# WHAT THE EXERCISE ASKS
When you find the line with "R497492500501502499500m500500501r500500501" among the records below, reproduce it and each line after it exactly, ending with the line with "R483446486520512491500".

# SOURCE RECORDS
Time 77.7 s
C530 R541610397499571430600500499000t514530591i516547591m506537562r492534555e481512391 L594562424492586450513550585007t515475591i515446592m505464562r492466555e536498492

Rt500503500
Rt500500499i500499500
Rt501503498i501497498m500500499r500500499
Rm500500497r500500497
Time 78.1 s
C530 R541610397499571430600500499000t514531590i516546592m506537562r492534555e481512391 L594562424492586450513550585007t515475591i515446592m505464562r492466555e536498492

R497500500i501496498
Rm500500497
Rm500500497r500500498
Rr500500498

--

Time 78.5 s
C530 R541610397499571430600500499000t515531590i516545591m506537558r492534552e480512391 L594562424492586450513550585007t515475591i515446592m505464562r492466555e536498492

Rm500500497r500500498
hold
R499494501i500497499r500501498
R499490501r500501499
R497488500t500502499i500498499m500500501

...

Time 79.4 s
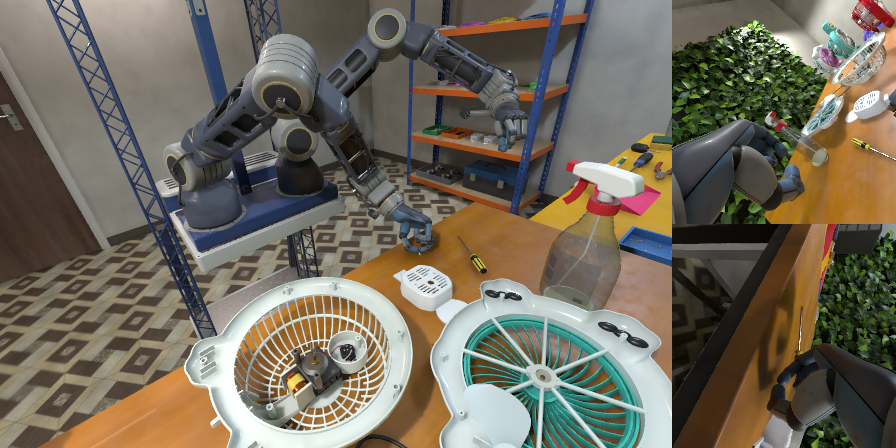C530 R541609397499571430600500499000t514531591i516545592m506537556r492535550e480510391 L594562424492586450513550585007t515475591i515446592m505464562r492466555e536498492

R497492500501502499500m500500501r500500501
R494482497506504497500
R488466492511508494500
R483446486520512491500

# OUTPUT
R497492500501502499500m500500501r500500501
R494482497506504497500
R488466492511508494500
R483446486520512491500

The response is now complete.